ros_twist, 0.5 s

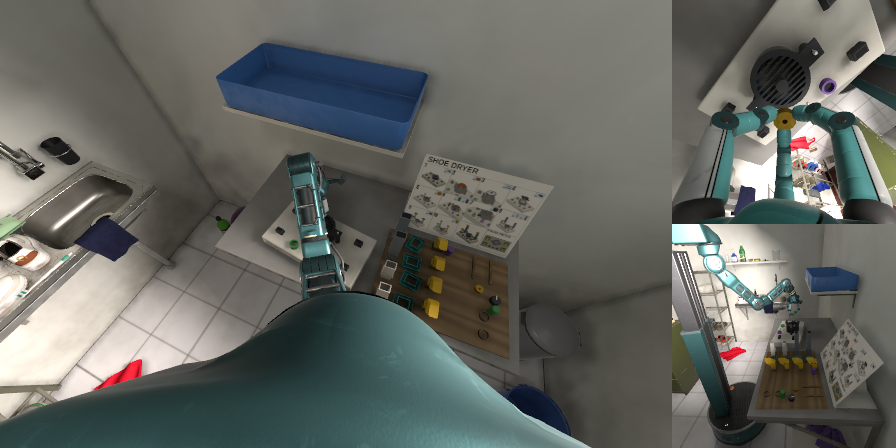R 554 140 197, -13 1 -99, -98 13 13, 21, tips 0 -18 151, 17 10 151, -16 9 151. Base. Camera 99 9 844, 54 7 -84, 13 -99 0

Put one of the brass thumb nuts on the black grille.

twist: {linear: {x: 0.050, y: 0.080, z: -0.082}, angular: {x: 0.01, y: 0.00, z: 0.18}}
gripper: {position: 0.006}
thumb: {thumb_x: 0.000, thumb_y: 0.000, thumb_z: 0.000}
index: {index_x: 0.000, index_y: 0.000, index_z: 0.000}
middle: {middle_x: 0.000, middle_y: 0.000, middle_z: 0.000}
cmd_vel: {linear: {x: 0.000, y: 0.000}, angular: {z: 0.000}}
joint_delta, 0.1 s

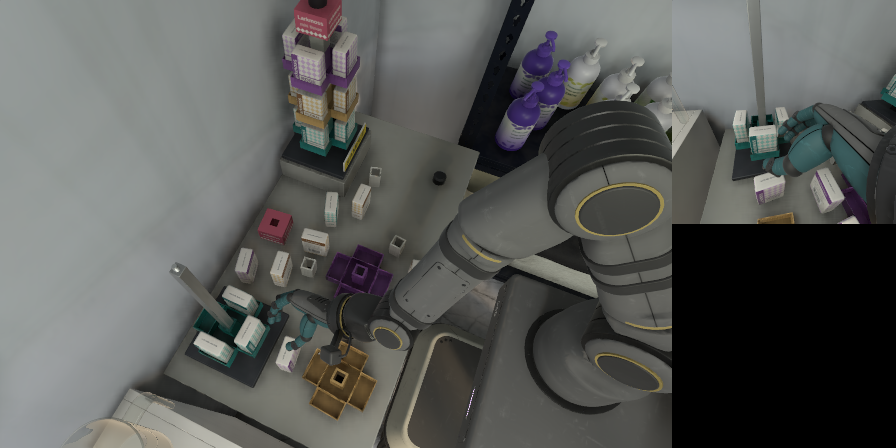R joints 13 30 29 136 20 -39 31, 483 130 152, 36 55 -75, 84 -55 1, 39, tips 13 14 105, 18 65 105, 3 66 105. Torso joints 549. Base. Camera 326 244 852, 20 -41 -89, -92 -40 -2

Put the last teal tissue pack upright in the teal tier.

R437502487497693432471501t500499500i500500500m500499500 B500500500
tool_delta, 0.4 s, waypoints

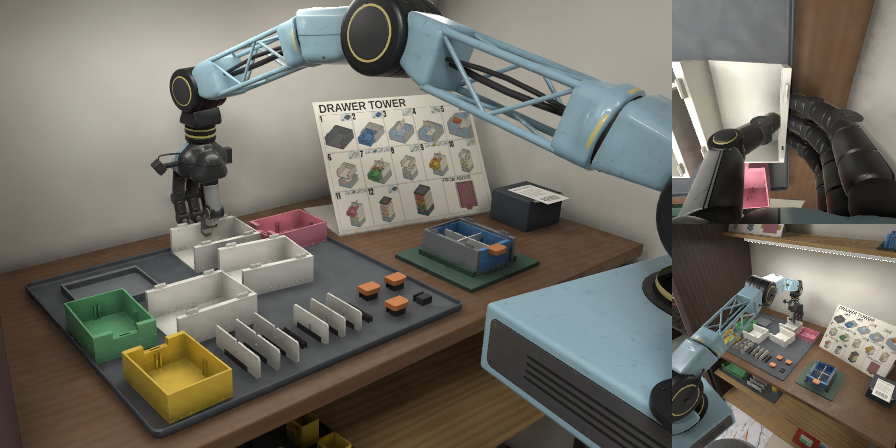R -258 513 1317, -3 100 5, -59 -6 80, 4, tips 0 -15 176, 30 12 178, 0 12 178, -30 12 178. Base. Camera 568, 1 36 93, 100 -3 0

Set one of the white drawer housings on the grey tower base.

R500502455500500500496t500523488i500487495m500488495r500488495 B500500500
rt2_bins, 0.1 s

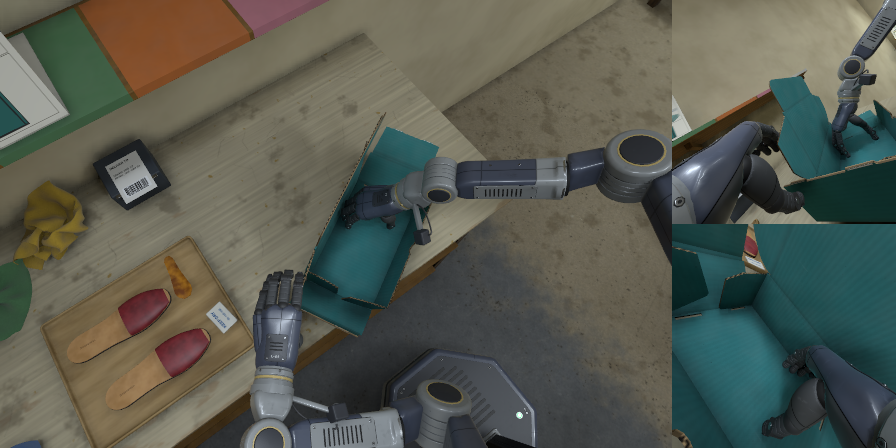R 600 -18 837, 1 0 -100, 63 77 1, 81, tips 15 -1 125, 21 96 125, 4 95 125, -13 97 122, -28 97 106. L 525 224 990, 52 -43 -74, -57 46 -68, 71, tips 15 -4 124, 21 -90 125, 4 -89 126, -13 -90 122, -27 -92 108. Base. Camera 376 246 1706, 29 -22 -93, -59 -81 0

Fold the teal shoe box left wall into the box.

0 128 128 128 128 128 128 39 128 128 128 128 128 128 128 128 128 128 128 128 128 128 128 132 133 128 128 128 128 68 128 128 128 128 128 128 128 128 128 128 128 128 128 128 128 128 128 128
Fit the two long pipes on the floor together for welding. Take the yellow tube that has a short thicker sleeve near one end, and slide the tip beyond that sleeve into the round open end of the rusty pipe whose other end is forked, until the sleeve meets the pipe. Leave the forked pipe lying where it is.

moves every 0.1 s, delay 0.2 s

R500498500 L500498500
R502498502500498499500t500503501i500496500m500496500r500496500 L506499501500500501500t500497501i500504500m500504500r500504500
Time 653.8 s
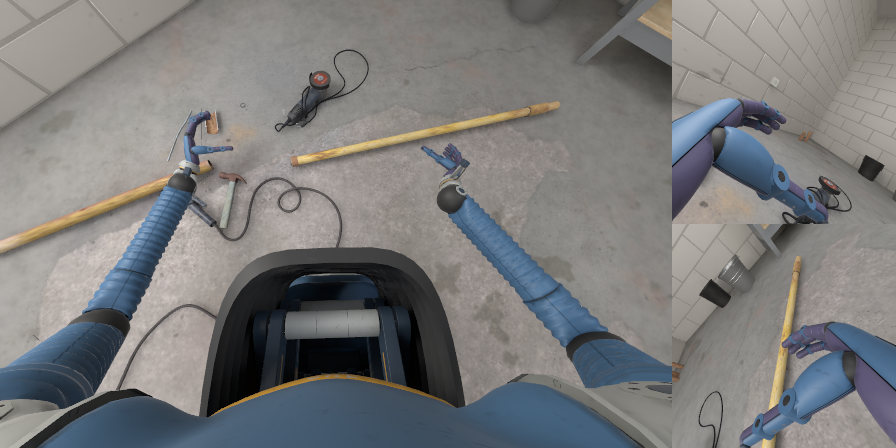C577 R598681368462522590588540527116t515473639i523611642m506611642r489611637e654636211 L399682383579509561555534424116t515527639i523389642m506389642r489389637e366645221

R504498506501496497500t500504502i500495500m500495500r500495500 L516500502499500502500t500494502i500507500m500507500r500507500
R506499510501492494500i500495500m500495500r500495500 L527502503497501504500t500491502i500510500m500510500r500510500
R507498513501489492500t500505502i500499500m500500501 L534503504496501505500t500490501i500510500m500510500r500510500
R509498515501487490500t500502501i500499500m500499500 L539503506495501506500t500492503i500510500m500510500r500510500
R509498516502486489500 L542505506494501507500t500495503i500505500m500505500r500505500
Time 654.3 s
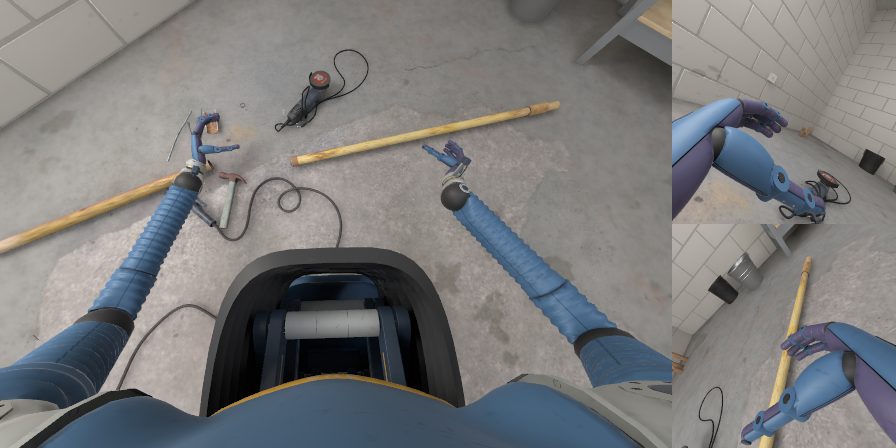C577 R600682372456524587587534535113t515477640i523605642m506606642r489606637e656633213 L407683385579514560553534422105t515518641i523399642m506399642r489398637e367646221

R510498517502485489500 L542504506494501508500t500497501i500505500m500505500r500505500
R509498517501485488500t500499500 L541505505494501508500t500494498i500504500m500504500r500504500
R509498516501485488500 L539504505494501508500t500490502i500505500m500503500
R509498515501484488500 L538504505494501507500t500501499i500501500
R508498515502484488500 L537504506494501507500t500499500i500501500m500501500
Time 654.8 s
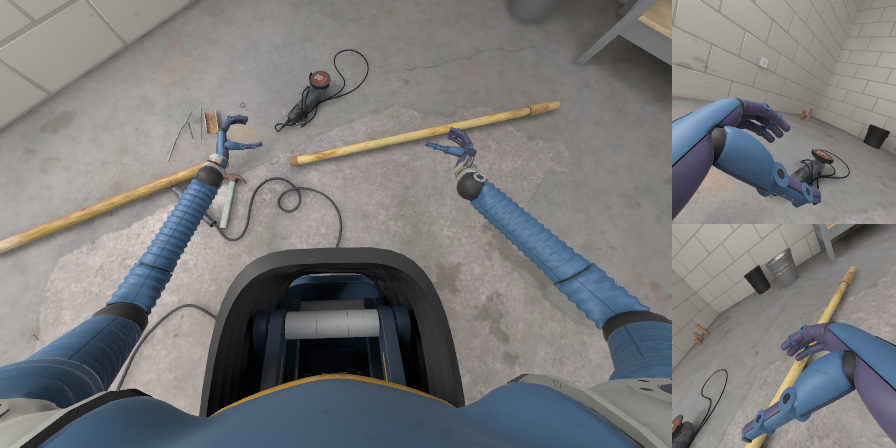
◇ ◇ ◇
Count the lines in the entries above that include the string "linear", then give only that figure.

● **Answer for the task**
2